Anda di halaman 1dari 2

Penatalaksanaan 1. Pericardiocentesis a. b. c. Prosedur ini digunakan untuk tujuan diagnostik maupun terapeutik.

Dukungan untuk penggunaan pedoman echocardiographic meningkat, kecuali perawatan muncul diperlukan. Indikasi termasuk kompromi hemodinamik yang akan datang (yaitu, tamponade perikardial), diduga etiologi menular, dan etiologi tidak pasti. Penggunaan jarum yang setidaknya 5 cm, 1 !gauge diameter, dan memiliki be"el pendek dapat meminimalkan risiko komplikasi dan harus memungkinkan untuk drainase perikardial memadai.#ebuah sistem yang memungkinkan penempatan kateter atas jarum lebih disukai. d. $ontrast echocardiography menggunakan salin gelisah berguna dalam kasus!kasus ketika cairan disedot berdarah adalah untuk menentukan apakah jarum berada dalam rongga "entrikel. e. %elampirkan &'( elektroda untuk jarum pericardiocentesis juga berguna untuk menghindari tusuk miokard. )kti"itas listrik akan terlihat pada monitor ketika jarum datang ke dalam kontak dengan miokardium atrium atau "entrikel. *. 'omplikasi pericardiocentesis termasuk pecah "entrikel, disritmia, pneumotoraks, miokard dan + atau robekan arteri koroner, dan in*eksi. g. 'ambuh tari* dalam waktu ,- hari mungkin setinggi ,-. pada pasien dengan kanker. /. 0alloon pericardotomy a. #ebuah kateter ditempatkan di ruang perikardial bawah *luoroscopy, yang, setelah in*lasi balon, menciptakan saluran untuk bagian cairan ke dalam ruang pleura, dimana reabsorpsi terjadi lebih mudah. b. 1al ini mungkin berguna untuk e*usi berulang. 2. Perikardial sclerosis a. 0eberapa agen sclerosing perikardial telah digunakan dengan berbagai tingkat keberhasilan (misalnya, tetrasiklin, doksisiklin, cisplatin, 5!*luorourasil). b. 'ateter perikardial dapat dibiarkan di tempat untuk pembangkitan berangsur!angsur ulangi jika perlu sampai e*usi diatasi. c. 'omplikasi termasuk rasa sakit, disritmia atrial, demam, dan in*eksi. d. 3ingkat kesuksesan dilaporkan setinggi ,1. pada 2- hari. 4. Pericardioscopy a. Prosedur ini tidak tersedia secara uni"ersal.

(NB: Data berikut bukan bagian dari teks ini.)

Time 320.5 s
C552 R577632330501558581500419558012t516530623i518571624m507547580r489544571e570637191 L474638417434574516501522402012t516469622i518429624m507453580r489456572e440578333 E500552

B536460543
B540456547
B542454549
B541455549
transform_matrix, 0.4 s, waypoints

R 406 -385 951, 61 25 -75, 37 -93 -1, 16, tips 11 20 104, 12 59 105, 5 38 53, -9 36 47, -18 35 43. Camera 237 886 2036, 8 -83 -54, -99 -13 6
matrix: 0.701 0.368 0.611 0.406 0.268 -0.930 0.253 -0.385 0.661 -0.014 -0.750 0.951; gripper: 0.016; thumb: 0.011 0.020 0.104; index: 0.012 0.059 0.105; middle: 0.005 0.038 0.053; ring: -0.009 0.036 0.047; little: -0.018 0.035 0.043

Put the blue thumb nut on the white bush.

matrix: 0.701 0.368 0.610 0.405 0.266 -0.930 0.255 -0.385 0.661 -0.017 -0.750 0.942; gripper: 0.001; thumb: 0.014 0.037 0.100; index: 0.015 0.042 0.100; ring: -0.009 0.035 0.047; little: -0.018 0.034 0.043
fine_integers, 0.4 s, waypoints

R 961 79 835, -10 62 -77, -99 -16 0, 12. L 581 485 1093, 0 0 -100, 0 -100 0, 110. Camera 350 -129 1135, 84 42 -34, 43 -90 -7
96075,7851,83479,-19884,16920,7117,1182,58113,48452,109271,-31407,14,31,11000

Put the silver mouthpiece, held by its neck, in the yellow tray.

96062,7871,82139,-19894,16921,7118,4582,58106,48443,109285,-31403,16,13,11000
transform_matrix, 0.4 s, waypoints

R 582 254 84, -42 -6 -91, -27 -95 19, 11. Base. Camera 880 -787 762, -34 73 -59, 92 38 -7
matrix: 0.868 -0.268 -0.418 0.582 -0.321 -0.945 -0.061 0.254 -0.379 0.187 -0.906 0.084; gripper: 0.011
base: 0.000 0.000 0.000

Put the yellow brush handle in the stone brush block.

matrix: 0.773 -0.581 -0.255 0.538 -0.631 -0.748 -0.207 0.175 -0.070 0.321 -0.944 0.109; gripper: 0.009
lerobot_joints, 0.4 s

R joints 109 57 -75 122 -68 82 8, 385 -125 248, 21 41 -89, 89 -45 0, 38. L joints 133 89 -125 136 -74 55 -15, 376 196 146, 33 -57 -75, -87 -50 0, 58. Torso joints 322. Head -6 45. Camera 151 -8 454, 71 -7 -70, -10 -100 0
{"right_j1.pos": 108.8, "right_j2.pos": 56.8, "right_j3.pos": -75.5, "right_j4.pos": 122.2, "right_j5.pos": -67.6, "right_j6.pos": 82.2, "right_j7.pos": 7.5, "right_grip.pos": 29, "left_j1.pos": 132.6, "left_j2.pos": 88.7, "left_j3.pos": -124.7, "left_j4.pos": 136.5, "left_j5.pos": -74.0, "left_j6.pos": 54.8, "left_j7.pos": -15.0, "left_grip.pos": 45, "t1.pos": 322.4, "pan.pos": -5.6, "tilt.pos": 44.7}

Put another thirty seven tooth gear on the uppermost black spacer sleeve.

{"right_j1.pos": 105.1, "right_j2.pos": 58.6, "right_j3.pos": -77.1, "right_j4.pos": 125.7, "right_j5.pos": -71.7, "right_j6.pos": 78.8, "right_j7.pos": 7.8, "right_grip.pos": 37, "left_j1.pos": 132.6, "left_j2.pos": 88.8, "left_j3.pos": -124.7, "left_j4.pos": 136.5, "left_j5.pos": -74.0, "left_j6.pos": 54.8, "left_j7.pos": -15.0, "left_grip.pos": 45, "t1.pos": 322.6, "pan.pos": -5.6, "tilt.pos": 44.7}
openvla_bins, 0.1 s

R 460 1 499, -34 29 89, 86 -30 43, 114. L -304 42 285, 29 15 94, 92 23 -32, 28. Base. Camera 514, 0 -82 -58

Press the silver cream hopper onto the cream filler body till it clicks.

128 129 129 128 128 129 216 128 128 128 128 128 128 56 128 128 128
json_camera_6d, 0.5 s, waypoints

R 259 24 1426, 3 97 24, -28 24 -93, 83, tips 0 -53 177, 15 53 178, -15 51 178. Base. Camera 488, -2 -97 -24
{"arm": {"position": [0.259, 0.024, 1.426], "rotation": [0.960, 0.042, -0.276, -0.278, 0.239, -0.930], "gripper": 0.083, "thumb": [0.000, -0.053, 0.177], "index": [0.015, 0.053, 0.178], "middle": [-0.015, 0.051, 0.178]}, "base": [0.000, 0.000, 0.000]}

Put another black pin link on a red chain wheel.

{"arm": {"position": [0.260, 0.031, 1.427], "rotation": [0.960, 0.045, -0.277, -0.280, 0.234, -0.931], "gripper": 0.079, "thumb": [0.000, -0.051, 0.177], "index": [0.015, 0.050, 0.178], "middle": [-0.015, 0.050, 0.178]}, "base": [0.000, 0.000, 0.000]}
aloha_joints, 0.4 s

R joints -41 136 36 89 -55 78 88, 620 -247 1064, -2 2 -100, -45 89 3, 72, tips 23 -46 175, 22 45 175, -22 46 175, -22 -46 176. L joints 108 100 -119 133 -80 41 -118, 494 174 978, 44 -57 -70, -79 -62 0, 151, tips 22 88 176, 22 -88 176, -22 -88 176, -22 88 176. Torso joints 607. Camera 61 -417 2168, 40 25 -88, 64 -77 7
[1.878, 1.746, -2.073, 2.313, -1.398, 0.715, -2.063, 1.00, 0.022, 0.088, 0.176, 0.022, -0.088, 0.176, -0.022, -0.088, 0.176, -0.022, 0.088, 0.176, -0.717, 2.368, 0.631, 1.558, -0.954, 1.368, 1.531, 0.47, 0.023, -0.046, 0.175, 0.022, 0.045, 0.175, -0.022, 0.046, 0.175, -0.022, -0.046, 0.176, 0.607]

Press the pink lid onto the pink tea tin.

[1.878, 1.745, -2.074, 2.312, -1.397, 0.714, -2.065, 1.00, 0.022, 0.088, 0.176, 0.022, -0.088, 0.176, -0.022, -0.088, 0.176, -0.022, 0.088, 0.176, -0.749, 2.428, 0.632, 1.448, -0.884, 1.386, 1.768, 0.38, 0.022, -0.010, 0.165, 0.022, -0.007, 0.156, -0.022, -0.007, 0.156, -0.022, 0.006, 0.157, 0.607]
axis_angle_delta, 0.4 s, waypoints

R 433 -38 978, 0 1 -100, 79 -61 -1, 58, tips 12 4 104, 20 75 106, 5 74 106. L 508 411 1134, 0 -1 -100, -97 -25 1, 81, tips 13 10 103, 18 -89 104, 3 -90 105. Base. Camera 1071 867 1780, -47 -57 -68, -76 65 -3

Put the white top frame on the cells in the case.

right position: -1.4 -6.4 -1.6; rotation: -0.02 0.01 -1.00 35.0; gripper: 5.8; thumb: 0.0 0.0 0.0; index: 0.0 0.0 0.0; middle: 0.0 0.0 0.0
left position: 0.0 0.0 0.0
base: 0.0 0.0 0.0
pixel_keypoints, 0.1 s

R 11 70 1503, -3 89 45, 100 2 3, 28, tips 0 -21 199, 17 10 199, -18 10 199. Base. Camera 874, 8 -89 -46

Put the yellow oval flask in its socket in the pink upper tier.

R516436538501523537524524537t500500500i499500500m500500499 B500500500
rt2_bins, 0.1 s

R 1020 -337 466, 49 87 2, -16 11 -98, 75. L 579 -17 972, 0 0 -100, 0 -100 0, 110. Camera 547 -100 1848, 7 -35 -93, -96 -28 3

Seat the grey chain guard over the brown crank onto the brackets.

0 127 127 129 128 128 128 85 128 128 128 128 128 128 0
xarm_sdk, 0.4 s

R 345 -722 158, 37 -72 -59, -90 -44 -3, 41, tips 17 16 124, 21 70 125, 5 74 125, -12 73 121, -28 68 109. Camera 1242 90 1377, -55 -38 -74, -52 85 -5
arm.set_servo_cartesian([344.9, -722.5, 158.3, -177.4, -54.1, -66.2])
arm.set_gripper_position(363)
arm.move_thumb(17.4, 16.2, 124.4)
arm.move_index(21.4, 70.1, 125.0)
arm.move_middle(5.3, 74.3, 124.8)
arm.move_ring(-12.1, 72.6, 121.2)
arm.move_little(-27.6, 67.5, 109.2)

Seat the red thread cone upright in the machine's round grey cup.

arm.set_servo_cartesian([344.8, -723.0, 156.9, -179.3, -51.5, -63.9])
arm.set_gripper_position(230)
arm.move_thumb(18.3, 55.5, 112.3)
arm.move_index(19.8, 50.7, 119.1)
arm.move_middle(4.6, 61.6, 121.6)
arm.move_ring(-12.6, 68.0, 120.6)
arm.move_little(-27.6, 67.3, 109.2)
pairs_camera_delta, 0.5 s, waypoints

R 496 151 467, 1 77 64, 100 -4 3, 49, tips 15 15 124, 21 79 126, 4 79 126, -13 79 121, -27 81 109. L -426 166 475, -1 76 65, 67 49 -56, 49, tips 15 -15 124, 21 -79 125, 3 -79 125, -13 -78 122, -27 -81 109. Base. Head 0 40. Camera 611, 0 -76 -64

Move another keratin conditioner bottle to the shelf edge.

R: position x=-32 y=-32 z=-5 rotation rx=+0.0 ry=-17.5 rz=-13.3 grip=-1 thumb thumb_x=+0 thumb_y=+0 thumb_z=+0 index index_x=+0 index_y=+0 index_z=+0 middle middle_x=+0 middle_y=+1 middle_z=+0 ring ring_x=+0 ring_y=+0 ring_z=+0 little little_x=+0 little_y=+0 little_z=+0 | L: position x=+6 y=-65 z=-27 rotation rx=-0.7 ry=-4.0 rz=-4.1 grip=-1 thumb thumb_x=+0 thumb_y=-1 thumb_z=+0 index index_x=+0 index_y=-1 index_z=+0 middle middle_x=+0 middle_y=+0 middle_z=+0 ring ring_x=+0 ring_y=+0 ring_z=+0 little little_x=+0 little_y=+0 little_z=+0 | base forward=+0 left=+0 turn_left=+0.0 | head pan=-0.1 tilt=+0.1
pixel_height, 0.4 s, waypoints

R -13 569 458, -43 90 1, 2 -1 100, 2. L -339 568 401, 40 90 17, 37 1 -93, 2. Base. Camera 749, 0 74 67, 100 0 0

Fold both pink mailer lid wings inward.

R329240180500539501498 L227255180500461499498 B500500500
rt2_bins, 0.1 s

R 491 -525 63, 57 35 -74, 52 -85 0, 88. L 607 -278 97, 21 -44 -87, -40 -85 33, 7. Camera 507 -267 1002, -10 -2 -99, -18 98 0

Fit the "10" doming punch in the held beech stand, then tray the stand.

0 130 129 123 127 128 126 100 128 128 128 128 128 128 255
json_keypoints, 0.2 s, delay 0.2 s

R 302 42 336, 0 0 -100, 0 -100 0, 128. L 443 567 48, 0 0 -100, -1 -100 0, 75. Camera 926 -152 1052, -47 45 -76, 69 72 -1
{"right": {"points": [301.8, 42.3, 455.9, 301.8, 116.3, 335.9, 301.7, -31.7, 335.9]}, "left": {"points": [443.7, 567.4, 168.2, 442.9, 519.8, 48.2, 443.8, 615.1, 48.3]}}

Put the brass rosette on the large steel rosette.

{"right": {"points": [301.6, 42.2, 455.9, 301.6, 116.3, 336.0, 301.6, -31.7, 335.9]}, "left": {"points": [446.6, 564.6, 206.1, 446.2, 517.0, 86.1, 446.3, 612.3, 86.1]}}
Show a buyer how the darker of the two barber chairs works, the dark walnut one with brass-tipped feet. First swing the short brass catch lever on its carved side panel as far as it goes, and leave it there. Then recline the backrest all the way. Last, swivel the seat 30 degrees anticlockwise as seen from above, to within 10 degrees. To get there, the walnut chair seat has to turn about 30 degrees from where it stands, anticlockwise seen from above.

b. Ini dapat meningkatkan sensiti"itas diagnostik dalam kasus e*usi perikardial dijelaskan. 1al ini memungkinkan untuk "isualisasi dari perikardium dan untuk biopsi perikardial. 5. $3!dipandu pericardiostomy a. Pasien dengan &*usi setelah operasi kardiotoraks sering memiliki keterbatasan jendela echocardiographic, e*usi loculated, dan mungkin pada dukungan "entilasi lanjutan, semua yang menambah kesulitan pericardiocentesis echo!petunjuk. b. #ebuah laporan Palmer et al menunjukkan bahwa, dalam kasus!kasus pascaoperasi, drainase perikardial $3!dipandu aman dan e*ekti*. Para penulis melaporkan pada 2 pasien!22 yang menjalani operasi kardiotoraks besar dan 2 yang dirawat dengan prosedur in"asi* minimal!yang gejala e*usi perikardial dikeringkan menggunakan percutaneous penempatan $3!dipandu dari kateter perikardial berdiam. 3idak ada komplikasi klinis signi*ikan yang terkait dengan salah satu prosedur penempatan.